恋愛ターミナル
「ほんと、付き合っていただいてすみません。俺んちここなんで」
「えっ!」
「はい?」
お父さんが指さした先を見て声を上げた。
その声に、目を丸くして、小首を傾げながら私を見る。
「や……その、うちも……ここ、なんで……」
「…………え?」
まさかとは思ってたけど。
朝、あまりに近く聞こえた声から、もしかして、ってことは想像していたけど。
だけど今まで同じアパート内に、子供のいる様子とか全く感じたことなかったから。
いつの間に、ゆうとくんが同じとこに住んでたんだろう。
「こ、ここ?」
そのあまりにも出来過ぎた偶然に驚きを隠せないゆうとくんのお父さんがもう一度アパートを指さして私に聞く。

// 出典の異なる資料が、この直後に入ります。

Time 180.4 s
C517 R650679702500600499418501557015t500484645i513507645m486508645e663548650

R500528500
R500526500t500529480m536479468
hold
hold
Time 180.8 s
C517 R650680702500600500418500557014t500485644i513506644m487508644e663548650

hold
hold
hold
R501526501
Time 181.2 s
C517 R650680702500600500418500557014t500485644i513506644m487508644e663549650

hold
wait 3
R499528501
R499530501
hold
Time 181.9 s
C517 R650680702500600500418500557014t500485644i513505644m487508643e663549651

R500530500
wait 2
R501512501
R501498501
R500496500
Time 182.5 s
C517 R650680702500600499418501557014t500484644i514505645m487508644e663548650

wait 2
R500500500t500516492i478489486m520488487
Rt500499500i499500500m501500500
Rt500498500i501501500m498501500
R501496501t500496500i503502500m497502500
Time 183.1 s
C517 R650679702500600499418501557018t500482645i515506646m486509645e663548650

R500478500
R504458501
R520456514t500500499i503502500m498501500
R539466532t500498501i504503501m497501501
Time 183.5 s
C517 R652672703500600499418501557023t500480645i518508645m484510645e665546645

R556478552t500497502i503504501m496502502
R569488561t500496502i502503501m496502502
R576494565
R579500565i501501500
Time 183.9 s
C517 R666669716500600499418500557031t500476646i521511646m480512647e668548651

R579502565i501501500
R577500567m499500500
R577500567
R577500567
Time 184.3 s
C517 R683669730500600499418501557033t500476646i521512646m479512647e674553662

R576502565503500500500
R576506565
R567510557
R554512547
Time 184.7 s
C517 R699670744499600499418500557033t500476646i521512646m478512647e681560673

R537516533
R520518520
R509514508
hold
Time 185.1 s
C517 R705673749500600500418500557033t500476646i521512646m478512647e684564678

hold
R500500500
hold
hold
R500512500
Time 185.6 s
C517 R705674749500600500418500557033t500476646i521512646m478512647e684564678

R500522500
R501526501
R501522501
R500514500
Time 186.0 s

それに対してこっくりと頷いて見せると、完全に動きが止まってしまった。
私たちの沈黙を破ったのはゆうとくん。
「え?! なに?! おねえさんも、ここなの?! やったぁ」
「ばか、ゆうと。別に遊べるわけじゃねーんだからな?」
「えぇー……」
ものすごく落ち込むゆうとくんが、なんだか可哀想な気持ちになってしまった私は、懸命にどう声を掛けようか悩んだ。
かと言って、『じゃあ遊ぼう』とは言えないし……。
「あ、あの……ゆうとくん。今日はその、遊んだりできないけど、また――――」
「『また』? またこんど?」
「えっ? いや、そういうまたっていうか……」
大人がよく使う、『また』。
社交辞令と言うか、なんというか。別れ際の定番の語句と言うか……。
だけど、そんなのは5歳の子供に通用するはずなんかないって、落ち着いて考えればわかることだったのに。
「じゃあさ、じゃあさ! あしたのあした! またおべんとのひなの! たまごやき、とどけてくれる?」
こんなキラキラと期待された瞳を向けられちゃ、いくら私でも無下には出来ない。
「……わかった」
「やったやったぁ! やくそくっ」
そうして小さな小さな小指を差し出される。